Serter'i milletvekili yaptınız, şimdi helalleşme mi?

CHP Genel Başkanı, "helalleşme yolculuğuna çıkıyorum" diyor.

En başta söylemeliyiz ki, bu ifade yanıltıcı ve yanlıştır.

Helalleşme, kişiler arasında olur. Karşılıklı olarak birbirlerine haklarını bağışlama demektir. En samimi olanı; "sana bir haksızlık yapmış olabilirim, hakkını helal et" ricasıdır.

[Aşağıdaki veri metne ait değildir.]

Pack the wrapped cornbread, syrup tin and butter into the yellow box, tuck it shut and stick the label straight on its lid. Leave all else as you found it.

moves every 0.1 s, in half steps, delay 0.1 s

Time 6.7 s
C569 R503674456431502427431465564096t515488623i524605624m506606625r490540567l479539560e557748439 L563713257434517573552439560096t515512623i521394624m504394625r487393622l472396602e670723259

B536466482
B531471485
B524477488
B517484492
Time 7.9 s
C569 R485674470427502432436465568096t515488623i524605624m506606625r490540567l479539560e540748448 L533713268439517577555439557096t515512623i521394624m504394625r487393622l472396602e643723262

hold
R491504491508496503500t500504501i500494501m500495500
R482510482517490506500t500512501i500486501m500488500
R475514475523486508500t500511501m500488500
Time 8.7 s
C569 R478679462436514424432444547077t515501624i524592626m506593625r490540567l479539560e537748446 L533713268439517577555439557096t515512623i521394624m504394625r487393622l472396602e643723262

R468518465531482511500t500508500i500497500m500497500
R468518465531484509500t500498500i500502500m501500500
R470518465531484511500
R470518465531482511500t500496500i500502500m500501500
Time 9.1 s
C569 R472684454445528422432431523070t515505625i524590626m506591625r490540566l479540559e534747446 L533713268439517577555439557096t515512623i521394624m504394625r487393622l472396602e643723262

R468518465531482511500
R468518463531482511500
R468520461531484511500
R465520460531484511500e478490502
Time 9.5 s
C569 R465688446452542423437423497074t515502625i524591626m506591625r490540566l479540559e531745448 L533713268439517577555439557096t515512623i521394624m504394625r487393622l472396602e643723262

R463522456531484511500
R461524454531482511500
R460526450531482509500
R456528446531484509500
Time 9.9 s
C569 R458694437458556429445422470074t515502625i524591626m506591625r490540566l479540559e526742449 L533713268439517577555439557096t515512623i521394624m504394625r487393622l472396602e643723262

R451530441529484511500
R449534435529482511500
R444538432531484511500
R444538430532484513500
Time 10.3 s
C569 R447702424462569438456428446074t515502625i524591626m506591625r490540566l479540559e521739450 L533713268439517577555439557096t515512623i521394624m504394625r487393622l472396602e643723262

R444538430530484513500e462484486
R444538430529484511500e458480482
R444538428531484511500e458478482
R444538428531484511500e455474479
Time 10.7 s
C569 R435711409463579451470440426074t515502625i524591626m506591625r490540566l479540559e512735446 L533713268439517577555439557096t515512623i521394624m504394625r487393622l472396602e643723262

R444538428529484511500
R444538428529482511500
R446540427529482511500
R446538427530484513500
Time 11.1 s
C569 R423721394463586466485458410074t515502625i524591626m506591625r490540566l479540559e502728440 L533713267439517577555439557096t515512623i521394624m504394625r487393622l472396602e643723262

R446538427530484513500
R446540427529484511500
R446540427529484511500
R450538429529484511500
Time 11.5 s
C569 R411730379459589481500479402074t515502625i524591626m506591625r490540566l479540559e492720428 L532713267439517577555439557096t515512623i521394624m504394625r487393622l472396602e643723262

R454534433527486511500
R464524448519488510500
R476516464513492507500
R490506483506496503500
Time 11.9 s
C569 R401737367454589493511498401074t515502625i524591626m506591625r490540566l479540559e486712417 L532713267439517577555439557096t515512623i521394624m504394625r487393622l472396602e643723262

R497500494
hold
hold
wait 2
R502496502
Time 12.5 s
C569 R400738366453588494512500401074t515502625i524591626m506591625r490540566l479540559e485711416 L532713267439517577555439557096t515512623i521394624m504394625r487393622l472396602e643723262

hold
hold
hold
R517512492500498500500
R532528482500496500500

Zalim, mazlumdan helallik ister.

Zalim, işlediği zulümleri hatırlar, pişmanlık duyarsa, tövbe kapısını çalmadan önce gider, mazlumdan hakkını helal etmesini ister.

Helalleşmenin doğru anlamı bu olduğu için Kılıçdaroğlu, bir bakıma CHP'nin zulmünü kabul etmiş, itiraf etmiş oluyor.

Bu bir...

İkincisi, helalleşme kul hakkı ile ilgilidir. Tek parti döneminden itibaren CHP'nin yaptığı zulümler, öyle kurum olarak helalleşmeye girmez.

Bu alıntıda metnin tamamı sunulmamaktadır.